Added tests for LongitudinalProfileFromData and fix for issue #185

lasy/profiles/longitudinal/longitudinal_profile_from_data.py

@@ -25,12 +25,15 @@ class LongitudinalProfileFromData(LongitudinalProfile):
 
         datatype : string
             The domain in which the data has been passed. Options
-            are 'spectral' and 'temporal'
+            are 'spectral' and 'temporal'. Spectral data may either be,
+            a) Wavelength dependent (lambda): data["axis_is_wavelength"] = True or
+            b) Angular freuqency dependent (omega): data["axis_is_wavelength"] = False
 
         axis : ndarrays of floats
             The horizontal axis of the pulse duration measurement.

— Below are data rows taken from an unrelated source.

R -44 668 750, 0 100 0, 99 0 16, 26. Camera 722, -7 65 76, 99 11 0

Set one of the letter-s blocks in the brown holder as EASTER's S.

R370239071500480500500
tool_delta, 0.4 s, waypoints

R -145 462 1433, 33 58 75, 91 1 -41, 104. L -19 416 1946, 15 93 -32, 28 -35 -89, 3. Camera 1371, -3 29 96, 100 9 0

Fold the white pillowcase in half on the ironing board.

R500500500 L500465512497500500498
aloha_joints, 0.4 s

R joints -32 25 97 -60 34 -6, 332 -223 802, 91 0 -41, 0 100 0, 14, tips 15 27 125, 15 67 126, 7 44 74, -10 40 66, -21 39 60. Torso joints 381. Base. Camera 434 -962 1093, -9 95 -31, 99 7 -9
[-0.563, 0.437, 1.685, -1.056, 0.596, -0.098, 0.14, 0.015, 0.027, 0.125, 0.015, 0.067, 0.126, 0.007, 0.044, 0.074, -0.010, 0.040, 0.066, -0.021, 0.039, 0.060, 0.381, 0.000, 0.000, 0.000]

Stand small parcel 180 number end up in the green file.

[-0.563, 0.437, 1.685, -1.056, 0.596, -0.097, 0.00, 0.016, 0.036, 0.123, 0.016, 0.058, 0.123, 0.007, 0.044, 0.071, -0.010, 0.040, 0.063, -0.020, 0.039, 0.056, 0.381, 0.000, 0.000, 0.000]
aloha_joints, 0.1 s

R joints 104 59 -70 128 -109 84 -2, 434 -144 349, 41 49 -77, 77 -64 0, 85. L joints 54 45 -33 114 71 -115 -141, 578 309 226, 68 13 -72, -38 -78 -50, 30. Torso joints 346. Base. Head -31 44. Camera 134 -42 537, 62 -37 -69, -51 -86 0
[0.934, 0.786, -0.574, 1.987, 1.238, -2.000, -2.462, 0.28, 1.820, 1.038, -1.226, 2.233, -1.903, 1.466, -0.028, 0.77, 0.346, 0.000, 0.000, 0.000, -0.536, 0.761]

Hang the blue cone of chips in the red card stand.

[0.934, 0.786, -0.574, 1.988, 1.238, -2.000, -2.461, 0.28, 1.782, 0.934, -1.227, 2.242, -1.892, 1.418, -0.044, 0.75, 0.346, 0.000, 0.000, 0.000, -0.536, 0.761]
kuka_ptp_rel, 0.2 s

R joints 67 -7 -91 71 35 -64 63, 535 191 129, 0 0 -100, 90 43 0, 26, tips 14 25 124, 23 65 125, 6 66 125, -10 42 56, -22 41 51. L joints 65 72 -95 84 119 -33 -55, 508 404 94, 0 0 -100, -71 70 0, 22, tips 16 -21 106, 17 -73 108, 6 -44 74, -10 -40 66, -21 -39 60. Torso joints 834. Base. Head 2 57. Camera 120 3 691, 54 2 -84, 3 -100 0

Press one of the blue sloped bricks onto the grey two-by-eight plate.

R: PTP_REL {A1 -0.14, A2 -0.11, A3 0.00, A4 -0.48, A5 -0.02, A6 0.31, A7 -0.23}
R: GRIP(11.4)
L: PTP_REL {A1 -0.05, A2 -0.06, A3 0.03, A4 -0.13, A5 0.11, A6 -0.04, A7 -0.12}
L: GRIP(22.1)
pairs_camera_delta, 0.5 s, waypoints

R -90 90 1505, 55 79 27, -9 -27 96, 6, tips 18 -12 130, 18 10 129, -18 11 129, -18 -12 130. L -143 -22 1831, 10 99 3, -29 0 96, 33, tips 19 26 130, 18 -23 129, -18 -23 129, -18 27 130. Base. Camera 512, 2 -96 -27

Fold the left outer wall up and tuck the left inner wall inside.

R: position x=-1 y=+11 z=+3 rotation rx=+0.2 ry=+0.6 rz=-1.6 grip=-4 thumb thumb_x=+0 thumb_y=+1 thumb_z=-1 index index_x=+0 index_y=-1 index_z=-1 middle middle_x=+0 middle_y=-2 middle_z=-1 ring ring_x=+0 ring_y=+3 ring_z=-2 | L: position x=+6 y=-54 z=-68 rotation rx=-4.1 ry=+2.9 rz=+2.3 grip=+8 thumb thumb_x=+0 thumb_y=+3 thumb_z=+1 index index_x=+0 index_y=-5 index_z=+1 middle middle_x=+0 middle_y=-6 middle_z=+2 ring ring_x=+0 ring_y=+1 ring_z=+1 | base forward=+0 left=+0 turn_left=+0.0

-            The array must be monotonously increasing.
-            When datatype is 'spectral' axis is wavelength in meters.
+            The array must be monotonically increasing or decreasing.

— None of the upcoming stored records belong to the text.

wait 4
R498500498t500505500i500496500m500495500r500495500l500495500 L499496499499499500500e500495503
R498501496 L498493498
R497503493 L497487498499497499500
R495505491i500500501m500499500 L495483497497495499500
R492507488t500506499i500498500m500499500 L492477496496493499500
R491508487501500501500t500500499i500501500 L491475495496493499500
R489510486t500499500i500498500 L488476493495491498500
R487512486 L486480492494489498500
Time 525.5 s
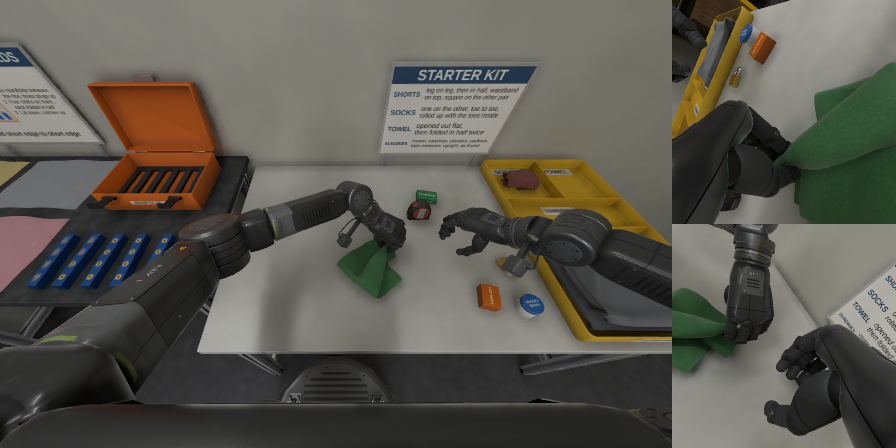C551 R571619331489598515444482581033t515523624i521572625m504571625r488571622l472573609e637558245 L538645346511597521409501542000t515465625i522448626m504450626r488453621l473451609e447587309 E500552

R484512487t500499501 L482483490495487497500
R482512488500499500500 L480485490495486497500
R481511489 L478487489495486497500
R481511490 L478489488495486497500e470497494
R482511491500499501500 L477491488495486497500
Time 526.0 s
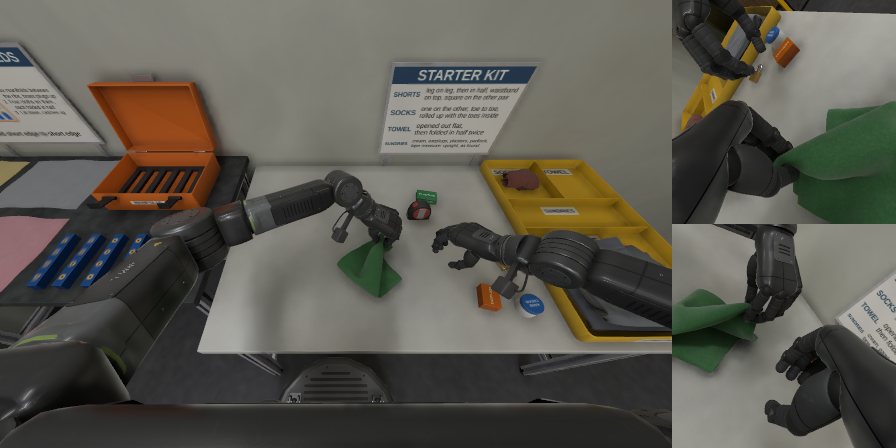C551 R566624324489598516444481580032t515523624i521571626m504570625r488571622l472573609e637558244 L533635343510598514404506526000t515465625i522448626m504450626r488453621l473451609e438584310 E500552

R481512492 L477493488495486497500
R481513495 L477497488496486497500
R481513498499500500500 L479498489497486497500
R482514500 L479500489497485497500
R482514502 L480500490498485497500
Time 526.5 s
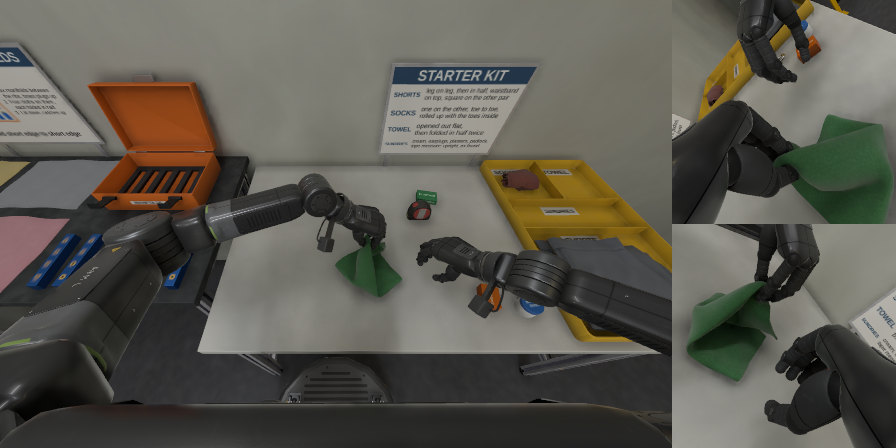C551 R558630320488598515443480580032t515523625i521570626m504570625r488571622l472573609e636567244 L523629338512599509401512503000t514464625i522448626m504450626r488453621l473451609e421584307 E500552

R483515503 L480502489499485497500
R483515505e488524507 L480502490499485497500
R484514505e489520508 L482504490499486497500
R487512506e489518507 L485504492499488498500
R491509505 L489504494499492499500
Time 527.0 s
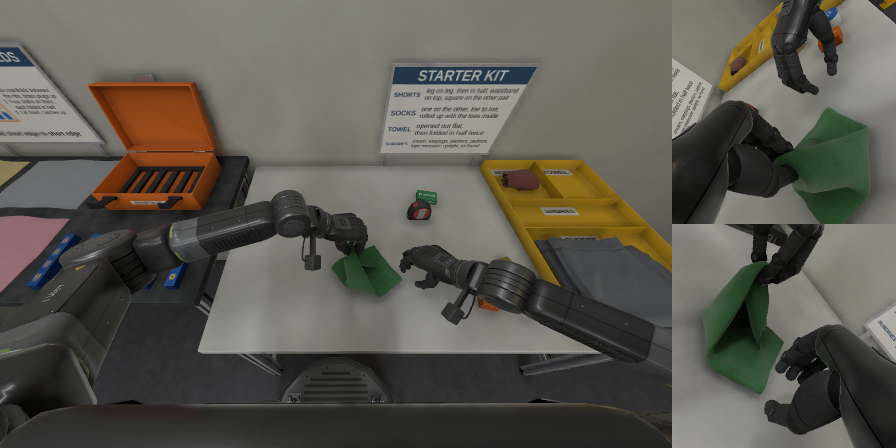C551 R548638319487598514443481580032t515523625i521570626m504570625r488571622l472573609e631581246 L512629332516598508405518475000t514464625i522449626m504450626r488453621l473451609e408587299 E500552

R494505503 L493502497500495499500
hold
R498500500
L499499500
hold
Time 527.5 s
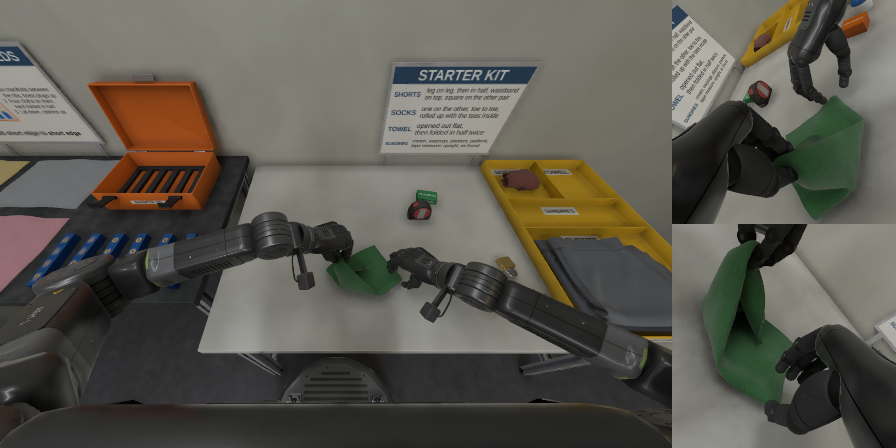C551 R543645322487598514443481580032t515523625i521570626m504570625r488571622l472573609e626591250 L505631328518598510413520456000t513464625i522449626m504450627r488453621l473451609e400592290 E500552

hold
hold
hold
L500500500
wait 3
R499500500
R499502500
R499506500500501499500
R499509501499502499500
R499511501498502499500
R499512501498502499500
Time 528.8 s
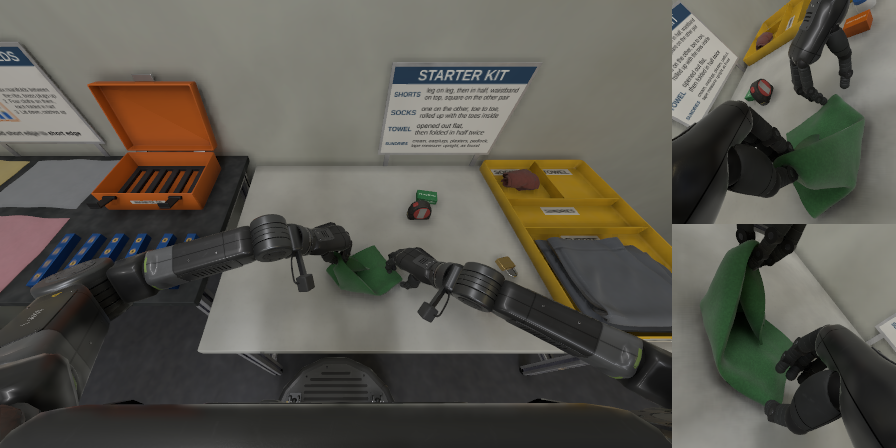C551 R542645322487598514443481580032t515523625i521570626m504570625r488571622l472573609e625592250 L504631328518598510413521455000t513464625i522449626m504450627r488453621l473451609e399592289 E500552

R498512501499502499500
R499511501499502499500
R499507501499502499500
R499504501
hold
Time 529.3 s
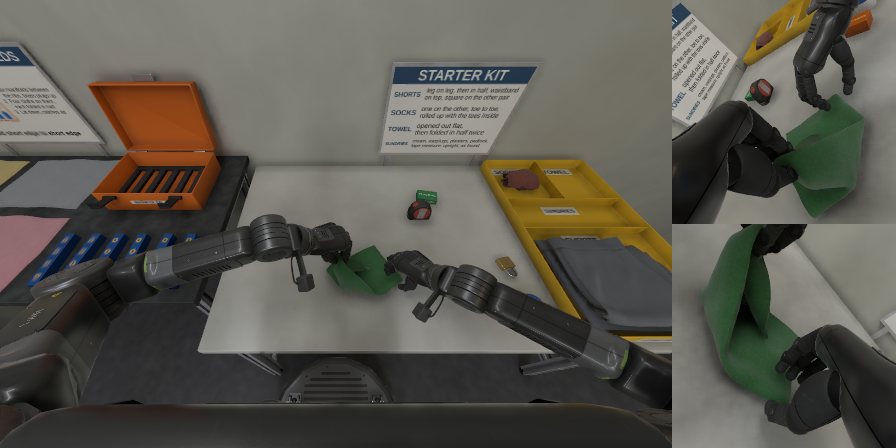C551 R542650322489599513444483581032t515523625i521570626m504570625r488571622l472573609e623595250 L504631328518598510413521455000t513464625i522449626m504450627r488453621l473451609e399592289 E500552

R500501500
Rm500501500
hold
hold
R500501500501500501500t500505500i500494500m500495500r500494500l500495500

+            When datatype is 'spectral' axis is wavelength in meters OR
+            angular frequency in 1/seconds.
             When datatype is 'temporal' axis is time in seconds.
 
         intensity : ndarrays of floats
@@ -60,16 +63,27 @@ class LongitudinalProfileFromData(LongitudinalProfile):
 
     def __init__(self, data, lo, hi):
         if data["datatype"] == "spectral":
-            # First find central frequency
-            wavelength = data["axis"]
-            assert np.all(
-                np.diff(wavelength) > 0
-            ), 'data["axis"] must be in monotonously increasing order.'
-            spectral_intensity = data["intensity"]

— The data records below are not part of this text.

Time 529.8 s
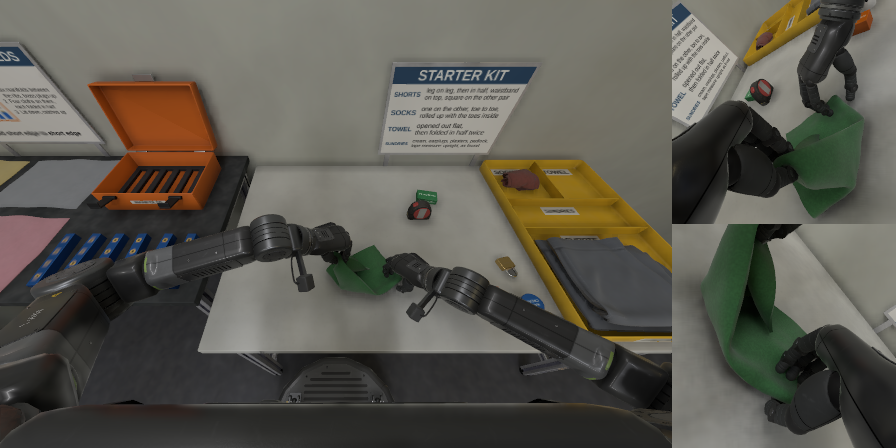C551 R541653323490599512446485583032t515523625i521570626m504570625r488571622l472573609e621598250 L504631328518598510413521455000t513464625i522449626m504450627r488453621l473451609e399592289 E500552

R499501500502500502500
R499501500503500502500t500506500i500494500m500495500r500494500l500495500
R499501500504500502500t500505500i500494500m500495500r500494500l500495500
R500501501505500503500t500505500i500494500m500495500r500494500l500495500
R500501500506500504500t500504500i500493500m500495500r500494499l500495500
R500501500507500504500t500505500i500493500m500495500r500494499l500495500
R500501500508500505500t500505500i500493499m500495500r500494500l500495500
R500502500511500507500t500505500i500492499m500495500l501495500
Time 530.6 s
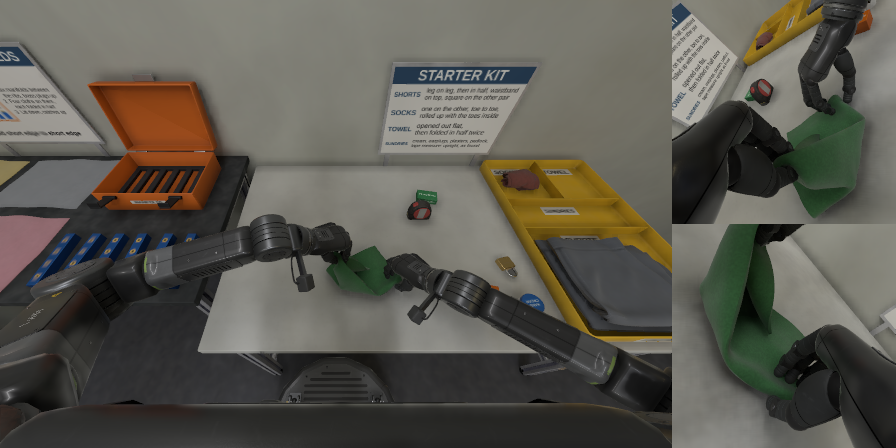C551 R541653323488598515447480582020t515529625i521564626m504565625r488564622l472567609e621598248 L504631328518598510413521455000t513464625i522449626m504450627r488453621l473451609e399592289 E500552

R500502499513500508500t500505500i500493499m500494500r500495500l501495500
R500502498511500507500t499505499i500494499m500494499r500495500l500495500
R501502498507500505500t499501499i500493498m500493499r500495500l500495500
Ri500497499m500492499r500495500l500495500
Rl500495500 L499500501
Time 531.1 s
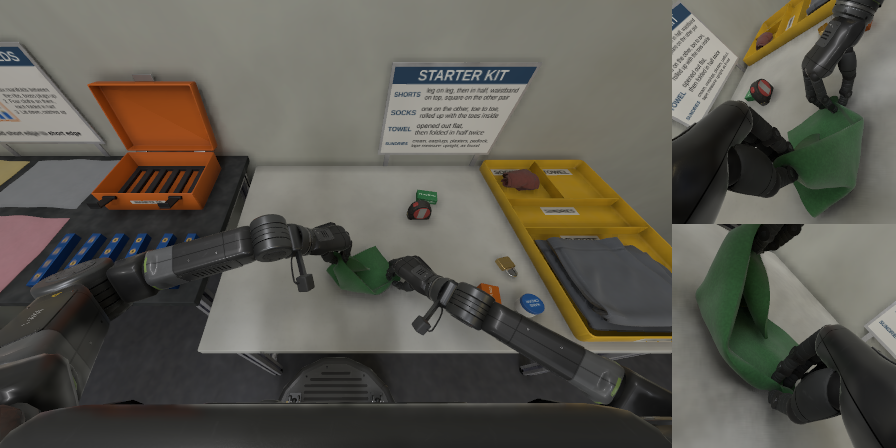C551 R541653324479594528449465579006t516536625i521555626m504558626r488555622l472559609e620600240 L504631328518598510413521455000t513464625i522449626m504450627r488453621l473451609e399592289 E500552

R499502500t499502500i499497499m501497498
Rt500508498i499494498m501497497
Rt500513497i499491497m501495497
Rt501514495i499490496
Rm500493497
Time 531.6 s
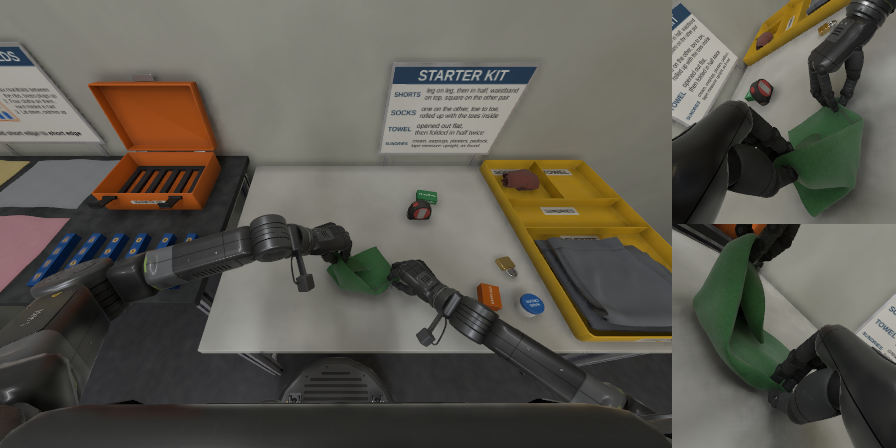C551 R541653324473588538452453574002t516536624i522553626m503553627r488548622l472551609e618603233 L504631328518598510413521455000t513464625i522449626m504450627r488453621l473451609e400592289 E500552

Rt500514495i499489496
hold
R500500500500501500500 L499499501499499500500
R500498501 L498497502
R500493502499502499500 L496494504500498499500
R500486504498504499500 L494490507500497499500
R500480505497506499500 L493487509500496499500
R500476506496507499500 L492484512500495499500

+            if "axis_is_wavelength" not in data:  # Set to wavelength data by default
+                data["axis_is_wavelength"] = True
+            if data["axis_is_wavelength"]:
+                wavelength = data["axis"]  # Accept as wavelength
+                spectral_intensity = data["intensity"]
+            else:
+                wavelength = 2.0 * np.pi * c / data["axis"]  # Convert to wavelength
+                spectral_intensity = (
+                    data["intensity"] * 2.0 * np.pi * c / wavelength**2
+                )  # Convert spectral data
+            assert np.all(np.diff(wavelength) > 0) or np.all(
+                np.diff(wavelength) < 0
+            ), 'data["axis"] must be in monotonically increasing or decreasing order.'
             if data.get("phase") is None:
                 spectral_phase = np.zeros_like(wavelength)
             else:
                 spectral_phase = data["phase"]
+            if np.all(np.diff(wavelength) < 0):  # Flip arrays
+                wavelength = wavelength[::-1]
+                spectral_intensity = spectral_intensity[::-1]
+                spectral_phase = spectral_phase[::-1]
             dt = data["dt"]
             cwl = np.sum(spectral_intensity * wavelength) / np.sum(spectral_intensity)
             cfreq = c / cwl

tests/test_laser_profiles.py

@@ -9,6 +9,7 @@
 from lasy.profiles.longitudinal import (
     CosineLongitudinalProfile,
     GaussianLongitudinalProfile,
+    LongitudinalProfileFromData,
     SuperGaussianLongitudinalProfile,
 )
 from lasy.profiles.profile import Profile, ScaledProfile, SummedProfile
@@ -153,11 +154,14 @@ def test_longitudinal_profiles():
 
     wavelength = 800e-9
     tau_fwhm = 30.0e-15
+    omega_fwhm = 4 * np.log(2) / tau_fwhm  # Assumes fully-compressed
     t_peak = 1.0 * tau_fwhm
     cep_phase = 0.5 * np.pi
     omega_0 = 2.0 * np.pi * c / wavelength
 
     t = np.linspace(t_peak - 4 * tau_fwhm, t_peak + 4 * tau_fwhm, npoints)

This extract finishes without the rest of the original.